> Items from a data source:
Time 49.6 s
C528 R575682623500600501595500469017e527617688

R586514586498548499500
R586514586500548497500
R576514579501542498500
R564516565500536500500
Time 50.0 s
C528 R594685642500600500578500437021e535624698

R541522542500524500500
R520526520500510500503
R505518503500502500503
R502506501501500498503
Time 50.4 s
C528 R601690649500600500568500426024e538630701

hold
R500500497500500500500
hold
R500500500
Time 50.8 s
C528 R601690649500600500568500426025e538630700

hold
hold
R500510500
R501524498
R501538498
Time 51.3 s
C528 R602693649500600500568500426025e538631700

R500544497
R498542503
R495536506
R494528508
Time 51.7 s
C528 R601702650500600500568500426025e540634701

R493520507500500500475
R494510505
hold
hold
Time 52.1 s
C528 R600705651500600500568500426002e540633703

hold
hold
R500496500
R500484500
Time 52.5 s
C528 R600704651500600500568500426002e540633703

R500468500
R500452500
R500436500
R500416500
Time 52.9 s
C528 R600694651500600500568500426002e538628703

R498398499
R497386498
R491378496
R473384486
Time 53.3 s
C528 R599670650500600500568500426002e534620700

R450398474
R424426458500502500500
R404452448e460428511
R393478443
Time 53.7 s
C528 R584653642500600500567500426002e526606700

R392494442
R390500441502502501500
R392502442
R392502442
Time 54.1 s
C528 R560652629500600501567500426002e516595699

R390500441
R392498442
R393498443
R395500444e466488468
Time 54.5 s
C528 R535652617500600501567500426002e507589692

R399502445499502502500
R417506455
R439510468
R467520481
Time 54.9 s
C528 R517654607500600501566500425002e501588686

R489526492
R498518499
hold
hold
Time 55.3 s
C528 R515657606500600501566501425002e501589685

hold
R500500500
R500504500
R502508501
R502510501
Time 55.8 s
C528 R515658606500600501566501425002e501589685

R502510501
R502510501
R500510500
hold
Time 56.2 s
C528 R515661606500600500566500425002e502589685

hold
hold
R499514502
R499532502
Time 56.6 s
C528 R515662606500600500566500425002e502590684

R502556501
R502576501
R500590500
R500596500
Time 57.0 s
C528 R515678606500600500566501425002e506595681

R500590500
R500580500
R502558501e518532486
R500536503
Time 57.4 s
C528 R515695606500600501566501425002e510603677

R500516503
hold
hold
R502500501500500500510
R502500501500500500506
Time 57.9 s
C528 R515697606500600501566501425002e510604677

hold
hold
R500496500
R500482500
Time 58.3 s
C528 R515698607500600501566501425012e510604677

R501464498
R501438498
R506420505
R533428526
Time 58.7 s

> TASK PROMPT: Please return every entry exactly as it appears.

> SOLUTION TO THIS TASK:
Time 49.6 s
C528 R575682623500600501595500469017e527617688

R586514586498548499500
R586514586500548497500
R576514579501542498500
R564516565500536500500
Time 50.0 s
C528 R594685642500600500578500437021e535624698

R541522542500524500500
R520526520500510500503
R505518503500502500503
R502506501501500498503
Time 50.4 s
C528 R601690649500600500568500426024e538630701

hold
R500500497500500500500
hold
R500500500
Time 50.8 s
C528 R601690649500600500568500426025e538630700

hold
hold
R500510500
R501524498
R501538498
Time 51.3 s
C528 R602693649500600500568500426025e538631700

R500544497
R498542503
R495536506
R494528508
Time 51.7 s
C528 R601702650500600500568500426025e540634701

R493520507500500500475
R494510505
hold
hold
Time 52.1 s
C528 R600705651500600500568500426002e540633703

hold
hold
R500496500
R500484500
Time 52.5 s
C528 R600704651500600500568500426002e540633703

R500468500
R500452500
R500436500
R500416500
Time 52.9 s
C528 R600694651500600500568500426002e538628703

R498398499
R497386498
R491378496
R473384486
Time 53.3 s
C528 R599670650500600500568500426002e534620700

R450398474
R424426458500502500500
R404452448e460428511
R393478443
Time 53.7 s
C528 R584653642500600500567500426002e526606700

R392494442
R390500441502502501500
R392502442
R392502442
Time 54.1 s
C528 R560652629500600501567500426002e516595699

R390500441
R392498442
R393498443
R395500444e466488468
Time 54.5 s
C528 R535652617500600501567500426002e507589692

R399502445499502502500
R417506455
R439510468
R467520481
Time 54.9 s
C528 R517654607500600501566500425002e501588686

R489526492
R498518499
hold
hold
Time 55.3 s
C528 R515657606500600501566501425002e501589685

hold
R500500500
R500504500
R502508501
R502510501
Time 55.8 s
C528 R515658606500600501566501425002e501589685

R502510501
R502510501
R500510500
hold
Time 56.2 s
C528 R515661606500600500566500425002e502589685

hold
hold
R499514502
R499532502
Time 56.6 s
C528 R515662606500600500566500425002e502590684

R502556501
R502576501
R500590500
R500596500
Time 57.0 s
C528 R515678606500600500566501425002e506595681

R500590500
R500580500
R502558501e518532486
R500536503
Time 57.4 s
C528 R515695606500600501566501425002e510603677

R500516503
hold
hold
R502500501500500500510
R502500501500500500506
Time 57.9 s
C528 R515697606500600501566501425002e510604677

hold
hold
R500496500
R500482500
Time 58.3 s
C528 R515698607500600501566501425012e510604677

R501464498
R501438498
R506420505
R533428526
Time 58.7 s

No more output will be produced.